Bristow’s hands, Strike noticed, were trembling.

The lawyer left in a taxi ordered by the ma?tre d’. Strike headed away from Cipriani on foot, loosening his tie as he walked, and lost so deeply in thought that he was only jerked out of his reverie by a loud horn blast from a car he had not seen speeding towards him as he crossed Grosvenor Street.

With this salutary reminder that his safety would otherwise be in jeopardy, Strike headed for a patch of pale wall belonging to the Elizabeth Arden Red Door Spa, leaned up against it out of the pedestrian flow, lit up and pulled out his mobile phone. After some listening and fast-forwarding, he managed to locate that part of Tansy’s recorded testimony that dealt with those moments immediately preceding Lula Landry’s fall past her window.

…towards the bedroom, I heard shouting. She—Lula—was saying, “It’s too late, I’ve already done it,” and then a man said, “You’re a lying f*cking bitch,” and then—and then he threw her over. I actually saw her fall.

He could just make out the tiny chink of Bristow’s glass hitting the table top. Strike rewound again and listened.

…saying, “It’s too late, I’ve already done it,” and then a man said, “You’re a lying f*cking bitch,” and then—and then he threw her over. I actually saw her fall.

He recalled Tansy’s imitation of Landry’s flailing arms, and the horror on her frozen face as she did it. Slipping his mobile back into his pocket, he took out his notebook and began to make notes for himself.

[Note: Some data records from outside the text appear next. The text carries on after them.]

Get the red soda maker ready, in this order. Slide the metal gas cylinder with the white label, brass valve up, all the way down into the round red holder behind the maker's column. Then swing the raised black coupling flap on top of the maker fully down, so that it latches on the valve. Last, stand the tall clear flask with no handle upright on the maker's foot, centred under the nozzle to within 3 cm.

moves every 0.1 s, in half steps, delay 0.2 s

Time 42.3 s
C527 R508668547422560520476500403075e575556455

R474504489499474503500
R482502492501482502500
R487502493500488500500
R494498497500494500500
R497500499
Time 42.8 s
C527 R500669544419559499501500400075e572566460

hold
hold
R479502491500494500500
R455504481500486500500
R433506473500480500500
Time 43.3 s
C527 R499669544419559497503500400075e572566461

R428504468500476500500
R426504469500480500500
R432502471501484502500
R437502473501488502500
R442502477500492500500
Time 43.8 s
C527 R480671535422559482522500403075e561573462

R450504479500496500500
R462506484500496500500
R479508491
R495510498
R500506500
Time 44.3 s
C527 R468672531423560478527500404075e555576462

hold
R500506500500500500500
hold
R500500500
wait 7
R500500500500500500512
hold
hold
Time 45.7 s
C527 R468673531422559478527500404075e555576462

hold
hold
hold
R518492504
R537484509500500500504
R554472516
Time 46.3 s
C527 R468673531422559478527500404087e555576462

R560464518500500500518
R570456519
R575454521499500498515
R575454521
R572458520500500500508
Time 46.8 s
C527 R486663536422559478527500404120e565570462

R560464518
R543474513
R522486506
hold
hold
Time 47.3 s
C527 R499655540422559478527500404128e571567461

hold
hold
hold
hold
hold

Strike had met countless liars; he could smell them; and he knew perfectly well that Tansy was of their number. She could not have heard what she claimed to have heard from her flat; the police had therefore deduced that she could not have heard it at all. Against Strike’s expectation, however, in spite of the fact that every piece of evidence he had heard until this moment suggested that Lula Landry had committed suicide, he found himself convinced that Tansy Bestigui really believed that she had overheard an argument before Landry fell. That was the only part of her story that rang with authenticity, an authenticity that shone a garish light on the fakery with which she garnished it.

Strike pushed himself off the wall and began to walk east along Grosvenor Street, paying slightly more attention to traffic, but inwardly recalling Tansy’s expression, her tone, her mannerisms, as she spoke of Lula Landry’s final moments.

Why would she tell the truth on the essential point, but surround it with easily disproven falsehoods? Why would she lie about what she had been doing when she heard shouting from Landry’s flat? Strike remembered Adler: “A lie would have no sense unless the truth were felt as dangerous.” Tansy had come along today to make a last attempt to find someone who would believe her, and yet swallow the lies in which she insisted on swaddling her evidence.

He walked fast, barely conscious of the twinges from his right knee. At last he realized that he had walked all along Maddox Street and emerged on Regent Street. The red awnings of Hamleys Toy Shop fluttered a little in the distance, and Strike remembered that he had intended to buy a birthday present for his nephew’s forthcoming birthday on the way back to the office.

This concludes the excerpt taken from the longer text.